Let G be a locally compact group, and let U be an open set in G. Show that Ug is an open set in G for all g in G.

Question

Let $G$ be a locally compact group. Let $U \subseteq G$ be open. Show that $Ug \subseteq G$ is open for all $g \in G$.

I'm really not sure how to prove this. I think it will involve the condition on a topology that any union of open sets is open, and any finite intersection of open sets is open, but I don't know how to express $Ug$ as a union/intersection of open sets in $G$. I would appreciate a hint!

Answer 1

Hint: In a topological group operations are continuous. In particular, $t_g:G\rightarrow G$ given by $t_g(x) = xg$ is continuous. Similarly with $t_{g^{-1}}$. Next $$t_g\cdot t_{g^{-1}}=?,\,t_{g^{-1}}\cdot t_g = ?$$

Remark.
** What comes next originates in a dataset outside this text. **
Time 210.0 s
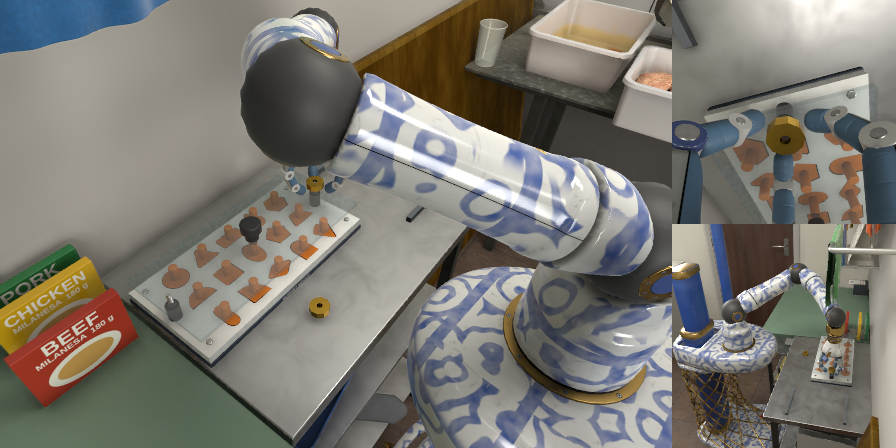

You don't need local compactness.

Answer 2

The map $f_g: G \to G$ defined by $f_g(x)=xg$ is a homeomorphism:

• continuous as multiplication $G \times G \to G$ is continuous and we just restrict to second element to $g$.
• Its inverse is of the same form $f_{g'}$ with $g'=g^{-1}$ by simple group laws.

So $f_g$ is an open map and so $f_g[U]=Ug$ is open for any open $U \subseteq G$. This is all true in any topological group.